Cotton On, for those of you who mightn’t have one in your local mall, is sort of like an Australian version of Gap. Except cheaper. And without all those phoney arseholes wearing headsets pretending they care about you by asking how your day is going before lying to you about how great those khakis/cords/jeans make your bum look.
There was a recent uproar over a line of bubs slogan-tees that they launched. Below, I’m going to list them, in ascending order of bad taste:
5. ‘Drive it Like You Stole It’ (With a Picture of a Pram). Perhaps almost cute. Not quite as distasteful as some, but sounds like something a teenager would’ve penned
4. ‘F.B.I.’ with ‘Farts Burps Insomnia’ in small print underneath. I find this particularly irksome since they don’t even have the FBI in this country. Use your own damn acronyms
3. ‘I’m a Tits Man’ The word tits is in the same category with the word panties: cringe-inducing. Men use it, women hate it. Ok when talking about boobs of the proportion of Pamela Anderson. Appropriate - arguably even funny - in movies like American Pie. Does NOT (under any circumstances) belong on a bubs tee-shirt. Are you listening, global marketeers?
2. ‘The Condom Broke’ / ‘I’m Living Proof My Mum is Easy’ are tied for the coveted number 2 position. Does not even warrant a pithy comment from moi.

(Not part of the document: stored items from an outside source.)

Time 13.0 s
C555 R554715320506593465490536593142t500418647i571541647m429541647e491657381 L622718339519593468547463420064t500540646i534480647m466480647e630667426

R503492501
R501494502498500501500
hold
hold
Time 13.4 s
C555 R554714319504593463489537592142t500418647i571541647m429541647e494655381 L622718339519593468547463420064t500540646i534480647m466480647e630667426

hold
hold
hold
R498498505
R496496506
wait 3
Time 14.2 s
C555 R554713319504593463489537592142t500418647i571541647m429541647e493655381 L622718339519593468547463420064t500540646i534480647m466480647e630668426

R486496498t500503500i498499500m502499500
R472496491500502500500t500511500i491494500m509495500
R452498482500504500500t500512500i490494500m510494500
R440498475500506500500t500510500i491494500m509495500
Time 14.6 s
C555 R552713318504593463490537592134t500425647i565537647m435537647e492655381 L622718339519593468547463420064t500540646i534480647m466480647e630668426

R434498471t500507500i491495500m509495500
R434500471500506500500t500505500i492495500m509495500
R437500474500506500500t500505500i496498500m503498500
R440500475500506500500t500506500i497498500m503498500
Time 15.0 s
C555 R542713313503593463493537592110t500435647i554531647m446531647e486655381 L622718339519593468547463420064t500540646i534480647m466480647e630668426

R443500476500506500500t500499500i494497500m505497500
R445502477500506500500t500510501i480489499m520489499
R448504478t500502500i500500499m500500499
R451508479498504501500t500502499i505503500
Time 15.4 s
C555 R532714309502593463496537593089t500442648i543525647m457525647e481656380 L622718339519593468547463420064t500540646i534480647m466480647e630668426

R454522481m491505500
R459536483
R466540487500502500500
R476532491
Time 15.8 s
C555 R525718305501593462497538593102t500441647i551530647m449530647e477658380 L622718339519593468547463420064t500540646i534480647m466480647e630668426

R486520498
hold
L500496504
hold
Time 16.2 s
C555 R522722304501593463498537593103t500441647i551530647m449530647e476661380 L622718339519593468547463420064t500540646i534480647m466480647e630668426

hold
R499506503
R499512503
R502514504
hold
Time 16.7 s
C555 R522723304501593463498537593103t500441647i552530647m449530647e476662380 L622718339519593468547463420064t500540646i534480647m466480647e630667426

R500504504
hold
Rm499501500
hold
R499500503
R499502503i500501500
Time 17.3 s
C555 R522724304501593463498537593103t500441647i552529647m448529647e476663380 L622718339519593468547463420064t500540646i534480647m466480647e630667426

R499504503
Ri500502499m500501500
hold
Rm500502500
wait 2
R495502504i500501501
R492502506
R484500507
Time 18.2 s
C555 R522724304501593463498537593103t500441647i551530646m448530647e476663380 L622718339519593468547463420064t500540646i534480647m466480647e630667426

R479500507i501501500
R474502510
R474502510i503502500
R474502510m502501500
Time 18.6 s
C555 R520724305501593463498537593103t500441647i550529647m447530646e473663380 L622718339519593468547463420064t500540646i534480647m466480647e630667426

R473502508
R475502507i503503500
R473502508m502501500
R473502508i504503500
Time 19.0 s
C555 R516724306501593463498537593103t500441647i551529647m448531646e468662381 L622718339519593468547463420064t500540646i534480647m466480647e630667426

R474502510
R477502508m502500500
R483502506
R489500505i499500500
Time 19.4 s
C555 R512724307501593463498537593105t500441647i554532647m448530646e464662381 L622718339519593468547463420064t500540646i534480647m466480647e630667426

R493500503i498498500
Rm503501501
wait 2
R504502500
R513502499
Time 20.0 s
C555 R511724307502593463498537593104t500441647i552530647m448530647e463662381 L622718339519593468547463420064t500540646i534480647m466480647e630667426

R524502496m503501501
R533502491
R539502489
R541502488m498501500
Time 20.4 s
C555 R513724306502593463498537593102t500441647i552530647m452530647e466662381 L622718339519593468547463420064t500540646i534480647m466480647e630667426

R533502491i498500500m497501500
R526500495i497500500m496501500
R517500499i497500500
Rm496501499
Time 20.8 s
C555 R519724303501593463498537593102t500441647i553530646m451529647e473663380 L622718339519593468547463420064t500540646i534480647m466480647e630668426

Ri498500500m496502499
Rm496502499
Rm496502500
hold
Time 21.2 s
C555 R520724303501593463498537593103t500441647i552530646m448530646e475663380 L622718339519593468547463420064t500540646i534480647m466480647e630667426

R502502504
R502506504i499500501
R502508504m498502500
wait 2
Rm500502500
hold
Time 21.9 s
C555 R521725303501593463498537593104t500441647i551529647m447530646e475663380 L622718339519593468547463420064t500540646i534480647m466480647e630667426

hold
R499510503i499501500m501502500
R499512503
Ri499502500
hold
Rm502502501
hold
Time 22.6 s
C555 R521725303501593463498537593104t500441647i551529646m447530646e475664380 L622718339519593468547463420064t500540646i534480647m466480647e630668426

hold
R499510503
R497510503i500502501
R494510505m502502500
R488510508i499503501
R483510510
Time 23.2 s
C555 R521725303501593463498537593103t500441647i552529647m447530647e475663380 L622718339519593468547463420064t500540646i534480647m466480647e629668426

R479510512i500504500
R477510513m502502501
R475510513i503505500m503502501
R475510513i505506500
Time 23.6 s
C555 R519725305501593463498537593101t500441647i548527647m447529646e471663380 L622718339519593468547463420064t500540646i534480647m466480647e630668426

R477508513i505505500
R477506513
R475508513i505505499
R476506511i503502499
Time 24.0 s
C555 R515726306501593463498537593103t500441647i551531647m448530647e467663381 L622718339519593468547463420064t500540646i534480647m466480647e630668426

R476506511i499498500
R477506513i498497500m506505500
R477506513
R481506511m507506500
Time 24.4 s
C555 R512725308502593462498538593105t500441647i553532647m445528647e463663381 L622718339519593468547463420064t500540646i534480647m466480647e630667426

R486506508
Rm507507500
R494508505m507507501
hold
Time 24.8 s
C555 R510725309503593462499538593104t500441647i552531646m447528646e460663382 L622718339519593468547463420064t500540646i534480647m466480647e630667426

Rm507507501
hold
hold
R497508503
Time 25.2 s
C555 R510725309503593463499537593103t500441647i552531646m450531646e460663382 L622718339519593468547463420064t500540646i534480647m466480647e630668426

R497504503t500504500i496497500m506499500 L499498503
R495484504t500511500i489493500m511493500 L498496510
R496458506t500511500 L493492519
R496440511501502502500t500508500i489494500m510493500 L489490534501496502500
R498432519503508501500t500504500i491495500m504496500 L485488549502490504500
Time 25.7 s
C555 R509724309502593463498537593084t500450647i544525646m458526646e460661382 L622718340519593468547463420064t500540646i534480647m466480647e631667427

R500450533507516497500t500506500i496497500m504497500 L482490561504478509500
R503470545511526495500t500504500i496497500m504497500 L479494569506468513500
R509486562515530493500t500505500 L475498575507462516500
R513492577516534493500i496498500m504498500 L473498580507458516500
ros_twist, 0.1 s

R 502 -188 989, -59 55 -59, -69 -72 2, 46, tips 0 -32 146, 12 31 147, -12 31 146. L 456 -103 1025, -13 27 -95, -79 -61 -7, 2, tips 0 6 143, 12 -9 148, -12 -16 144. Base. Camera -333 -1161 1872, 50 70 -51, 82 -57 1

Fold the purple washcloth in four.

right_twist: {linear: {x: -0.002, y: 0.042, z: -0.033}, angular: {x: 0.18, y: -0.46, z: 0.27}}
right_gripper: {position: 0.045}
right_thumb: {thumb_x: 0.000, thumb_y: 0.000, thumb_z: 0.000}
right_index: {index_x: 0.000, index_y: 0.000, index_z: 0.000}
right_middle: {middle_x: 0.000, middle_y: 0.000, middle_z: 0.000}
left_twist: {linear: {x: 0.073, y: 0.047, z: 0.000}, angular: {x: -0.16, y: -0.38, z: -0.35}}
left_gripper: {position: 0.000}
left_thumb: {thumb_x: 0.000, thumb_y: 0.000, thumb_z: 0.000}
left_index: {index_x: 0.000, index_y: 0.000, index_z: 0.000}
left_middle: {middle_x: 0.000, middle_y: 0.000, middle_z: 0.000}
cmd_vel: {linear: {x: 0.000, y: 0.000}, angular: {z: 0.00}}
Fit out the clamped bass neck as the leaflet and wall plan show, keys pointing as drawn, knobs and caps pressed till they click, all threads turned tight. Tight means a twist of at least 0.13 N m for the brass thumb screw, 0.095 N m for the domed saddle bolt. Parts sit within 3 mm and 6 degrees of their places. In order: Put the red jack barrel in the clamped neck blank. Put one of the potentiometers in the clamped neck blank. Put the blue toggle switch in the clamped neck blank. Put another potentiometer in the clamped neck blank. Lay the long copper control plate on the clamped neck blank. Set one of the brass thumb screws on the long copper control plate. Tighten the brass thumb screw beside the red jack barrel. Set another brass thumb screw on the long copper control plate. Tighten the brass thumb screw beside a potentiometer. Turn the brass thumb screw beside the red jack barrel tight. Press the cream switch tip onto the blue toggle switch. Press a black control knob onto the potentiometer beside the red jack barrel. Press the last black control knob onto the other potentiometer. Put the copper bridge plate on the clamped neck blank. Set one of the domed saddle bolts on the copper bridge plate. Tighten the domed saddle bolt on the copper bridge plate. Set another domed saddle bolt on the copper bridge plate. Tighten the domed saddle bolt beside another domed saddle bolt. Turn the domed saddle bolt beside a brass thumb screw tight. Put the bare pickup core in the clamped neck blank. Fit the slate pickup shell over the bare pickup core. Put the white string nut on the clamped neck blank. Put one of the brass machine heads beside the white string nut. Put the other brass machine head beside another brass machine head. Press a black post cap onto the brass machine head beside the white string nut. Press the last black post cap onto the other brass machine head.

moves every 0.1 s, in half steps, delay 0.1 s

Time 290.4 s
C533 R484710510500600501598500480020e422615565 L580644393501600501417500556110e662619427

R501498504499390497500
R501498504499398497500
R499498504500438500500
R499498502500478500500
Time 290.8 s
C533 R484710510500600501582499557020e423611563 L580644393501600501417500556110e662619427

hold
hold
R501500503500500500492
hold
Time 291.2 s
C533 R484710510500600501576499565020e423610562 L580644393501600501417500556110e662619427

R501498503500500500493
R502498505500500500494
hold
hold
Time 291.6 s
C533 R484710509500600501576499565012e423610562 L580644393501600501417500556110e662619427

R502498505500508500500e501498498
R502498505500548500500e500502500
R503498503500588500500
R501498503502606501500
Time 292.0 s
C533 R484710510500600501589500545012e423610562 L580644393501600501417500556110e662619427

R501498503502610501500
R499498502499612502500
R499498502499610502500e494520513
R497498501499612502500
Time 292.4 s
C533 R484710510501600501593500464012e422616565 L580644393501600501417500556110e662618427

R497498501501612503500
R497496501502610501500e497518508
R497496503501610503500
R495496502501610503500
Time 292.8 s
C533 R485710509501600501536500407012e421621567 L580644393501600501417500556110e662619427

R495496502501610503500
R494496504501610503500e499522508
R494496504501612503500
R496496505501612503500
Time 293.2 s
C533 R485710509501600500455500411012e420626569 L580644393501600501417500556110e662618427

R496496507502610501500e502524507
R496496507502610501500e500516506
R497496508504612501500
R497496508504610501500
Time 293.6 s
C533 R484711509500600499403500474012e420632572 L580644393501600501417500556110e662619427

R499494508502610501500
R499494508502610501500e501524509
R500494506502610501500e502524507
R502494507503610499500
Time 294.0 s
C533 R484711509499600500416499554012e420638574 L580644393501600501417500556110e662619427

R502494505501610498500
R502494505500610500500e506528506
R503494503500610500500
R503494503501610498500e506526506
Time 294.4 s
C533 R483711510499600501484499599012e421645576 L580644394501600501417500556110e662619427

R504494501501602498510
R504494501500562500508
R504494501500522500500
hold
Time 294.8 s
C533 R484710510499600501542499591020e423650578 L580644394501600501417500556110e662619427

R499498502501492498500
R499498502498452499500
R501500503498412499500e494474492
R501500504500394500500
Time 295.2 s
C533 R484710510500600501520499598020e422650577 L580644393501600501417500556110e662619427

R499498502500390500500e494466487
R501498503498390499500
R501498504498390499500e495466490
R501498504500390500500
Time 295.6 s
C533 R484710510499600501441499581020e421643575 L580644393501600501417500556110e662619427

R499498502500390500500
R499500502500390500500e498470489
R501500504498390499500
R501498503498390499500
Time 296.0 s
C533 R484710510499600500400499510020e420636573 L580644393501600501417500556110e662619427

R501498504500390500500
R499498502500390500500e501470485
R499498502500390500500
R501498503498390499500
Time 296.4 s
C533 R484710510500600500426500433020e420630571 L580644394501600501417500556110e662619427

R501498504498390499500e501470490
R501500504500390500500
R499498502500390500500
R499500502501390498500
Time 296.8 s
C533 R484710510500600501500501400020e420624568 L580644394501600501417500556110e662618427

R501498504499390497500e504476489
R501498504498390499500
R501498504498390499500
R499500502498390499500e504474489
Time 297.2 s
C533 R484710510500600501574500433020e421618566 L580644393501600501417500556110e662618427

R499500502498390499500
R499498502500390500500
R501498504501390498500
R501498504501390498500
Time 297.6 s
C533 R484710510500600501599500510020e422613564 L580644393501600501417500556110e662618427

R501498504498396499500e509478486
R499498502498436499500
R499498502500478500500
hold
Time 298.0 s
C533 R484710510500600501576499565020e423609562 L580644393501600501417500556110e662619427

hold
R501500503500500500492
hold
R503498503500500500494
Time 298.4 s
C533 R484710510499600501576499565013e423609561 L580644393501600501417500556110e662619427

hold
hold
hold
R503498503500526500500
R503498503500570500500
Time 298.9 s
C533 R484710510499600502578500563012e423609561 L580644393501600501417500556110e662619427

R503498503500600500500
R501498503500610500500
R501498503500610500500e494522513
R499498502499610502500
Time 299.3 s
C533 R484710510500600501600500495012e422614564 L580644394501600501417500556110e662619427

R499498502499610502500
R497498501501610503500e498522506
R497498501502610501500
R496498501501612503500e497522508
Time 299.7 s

1. ‘They Shake Me’ Seriously? Remember Louise Woodward, the supposedly perfect English nanny who was accused of killing her charge by shaking him to death? This is beyond irreverent humour, this is trivialising abuse. What next? ‘Grandpa is a paedophile’?
Maybe it’s just a Gen Y thing. Maybe as much as I hate to admit it, I might just be getting old in not finding any of these even the least bit funny. In fact, after reading these, all I could picture was Nicole Ritchie (or the like) and her tattooed partner yucking it up in the shop before buying a batch to take home and distribute to their uber-hip friends.
Now admittedly, we all use our kids to make statements, consciously or not. We don't always sign on for that, but some one has to do it. Of course they are extensions of our beliefs and values. We give them the haircuts we think are appropriate, buy them the toys we want (someone out there is still buying Bratz dolls) and dress them the way we like. I’m still waiting to see a baby sporting a tiny black and red Che Guevera number or a Palin 2012 tee shirt. But in this case, I don’t know even know what – or who – they were going for, since ribald humour and babies do not go together. Ever. Think milk and orange juice, Red Sox and Yankees, Keats and Donne.
The Cotton On group describes themselves as a ‘winning combination of globally relevant fashion at affordable prices.’ Well gee, now that you mention it, child abuse is globally relevant. But not when it sounds like a slogan coined by Andrew ‘Dice’ Clay on a baby’s tee shirt. This also begs the question of how many round tables did these slogans undergo before even making it to the manufacture-and-distribute phase. And which oh-so-hip-and-clever CEO gave his final stamp of approval? I’m ageistly assuming that the CEO is a thirty-something; a quick google search unsurprisingly didn’t produce a name, and rightfully so - whoever it is is probably still in hiding.
The hullabaloo has died down since this happened, and the usual finger-in-the-dike steps have been taken: the canned corporate ‘apology’ followed by the pulling of the items from the stores.
I should take comfort that these slogans have even caused controversy. And no doubt, so does Cotton On, since bad publicity is always better than no publicity. I just never thought I’d be part of the moral majority. But then, having kids does all sortsa funky things to you…
In your post you have a little sense of humor and I like it.